Chapter II: Ψ-Samplers (ICLR 2026)

By Justin Deschenaux, Caglar Gulcehre, Subham Sekhar Sahoo

Uniform-state beats Masked diffusion on text and image generation!

This repository contains the code for the two papers in the Diffusion Duality series. It includes:

Duo / $\text{Duo}^\text{++}$ sampling (ancestral, ReMDM, $\Psi$ -samplers, greedy-tail) — Sampling & Eval
Original and efficient curriculum training strategies — Training
Discrete Consistency Distillation (DCD) — Distillation
Baselines (AR, MDLM, SEDD, D3PM) — Baselines

Getting Started | Checkpoints | Citation

Getting Started

To get started, create a conda environment containing the required dependencies.

conda create -n duo python=3.12
conda activate duo
conda install nvidia/label/cuda-12.4.0::cuda-toolkit
pip install -r requirements.txt
pip install flash_attn==2.7.4.post1

Checkpoints

Duo (Language Modeling): Trained on OpenWebText for 1M training steps (distilled / base):
- Huggingface🤗.
- Google Drive folder as the HF checkpoints can't be finetuned.
Duo (Image Modeling): Trained on CIFAR-10
- Huggingface (contains the raw checkpoints)
Baselines (SEDD, MDLM, AR): Trained on OpenWebText
- Google Drive folder — download ar.ckpt, mdlm.ckpt, sedd.ckpt.

Training

This repo implements the original Duo curriculum, as well as the fast $\text{Duo}^\text{++}$ curriculum. By default, the training scripts use the original curriculum. To enable the efficient curriculum, simply replace algo.curriculum.mode=simple by algo.curriculum.mode=poly9 (see comments in each training script).

To train $\text{Duo}^\text{++}$ , use the following scripts:

LM1B
- w/ sentencepacking (same as in D3PM)
  - Training script: scripts/train_lm1b_duo_sentencepacking.sh
  - Wandb run
- w/o sentencepacking (same as in MDLM, SEDD)
  - Training script: scripts/train_lm1b_duo.sh
  - Wandb run
OWT: scripts/train_owt_duo.sh.
CIFAR-10:
- Duo: scripts/train_cifar10_duo_cosine.sh
- MDLM: scripts/train_cifar10_mdlm_cosine.sh
- Both scripts default to a cosine noise schedule. To use log-linear instead, set noise=log-linear.

Notes:

Run mkdir watch_folder to create a directory to store slurm logs, and then run any script in scripts/ as a slurm job: sbatch scripts/ABC_XYZ.sh
Control the batch size per GPU using the argument loader.batch_size. If loader.batch_size * num_gpus < loader.global_batch_size, PyTorch Lightning resorts to gradient accumulation.

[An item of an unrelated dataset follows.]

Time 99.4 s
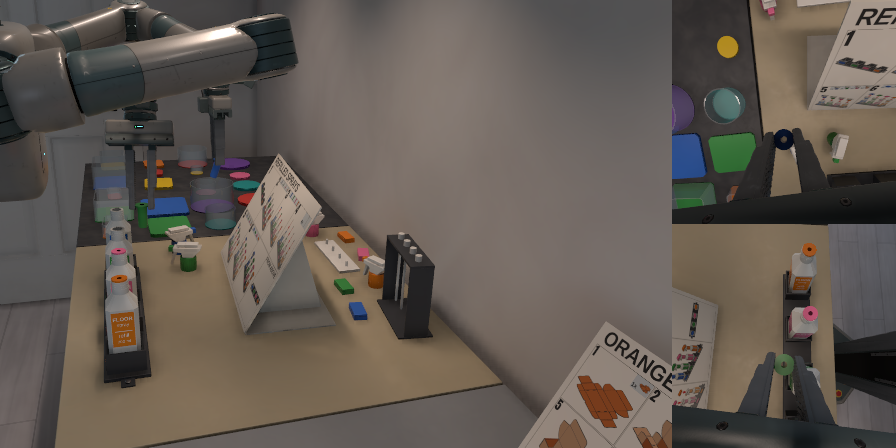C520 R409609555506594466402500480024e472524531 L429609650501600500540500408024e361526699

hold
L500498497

Discrete Consistency Distillation

To distill a model using the Discrete Consistency Distillation (Alg. 1 in the Duo paper), use scripts/distil_owt.sh.

Sampling & Eval

Likelihood

To compute test perplexity on the validation set of OWT use scripts/eval_owt_duo.sh and for zero shot perplexities use scripts/zero_shot_duo.sh.

Sampling

You can sample with ancestral sampling using the scripts in scripts/gen_ppl_*.sh. To sample with the PC samplers such as ReMDM and our $\Psi$ -samplers, use the scripts in scripts/psi_samplers. This directory contains examples for sampling text and images.

To use the "Greedy-tail sampler" (equivalent to nucleus sampling in AR models; see Sec. 4.2 in the paper), set sampling.noise_removal=greedy. Using the default sampling.noise_removal=ancestral will produce more diverse samples (higher entropy) but with worse generative perplexity.

To sample from a HuggingFace checkpoint (text only), run the following command:

python main.py \
  mode=sample_eval \
  loader.batch_size=2 \
  loader.eval_batch_size=8 \
  data=openwebtext-split \
  algo=duo_base \
  algo.backbone=hf_dit \
  eval.checkpoint_path=s-sahoo/duo-distilled \
  sampling.steps=8 \
  sampling.num_sample_batches=1 \
  sampling.noise_removal=greedy \
  +wandb.offline=true

To use the example scripts with raw checkpoints (see Checkpoints), download them and set the checkpoint path in the script.

Baselines

Download the baseline checkpoints (see Checkpoints) and specify the paths appropriately in the respective shell scripts:

scripts/eval_owt_*.sh for computing validation perplexity on OWT.
scripts/gen_ppl_*.sh for generating text samples and evaluating them.
scripts/zero_shot_*.sh for computing zero shot perplexities.
scripts/train_*.sh for training the models.

Acknowledgements & Citation

This repository was built off of MDLM's Github repository. Cite our papers using:

@inproceedings{
    sahoo2025the,
    title={The Diffusion Duality},
    author={Subham Sekhar Sahoo and Justin Deschenaux and Aaron Gokaslan and Guanghan Wang and Justin T Chiu and Volodymyr Kuleshov},
    booktitle={Forty-second International Conference on Machine Learning},
    year={2025},
    url={https://openreview.net/forum?id=9P9Y8FOSOk}
}

@inproceedings{
    deschenaux2026the,
    title={The Diffusion Duality, Chapter {II}: \${\textbackslash}Psi\$-Samplers},
    author={Justin Deschenaux and Caglar Gulcehre and Subham Sekhar Sahoo},
    booktitle={The Fourteenth International Conference on Learning Representations},
    year={2026},
    url={https://openreview.net/forum?id=RSIoYWIzaP}
}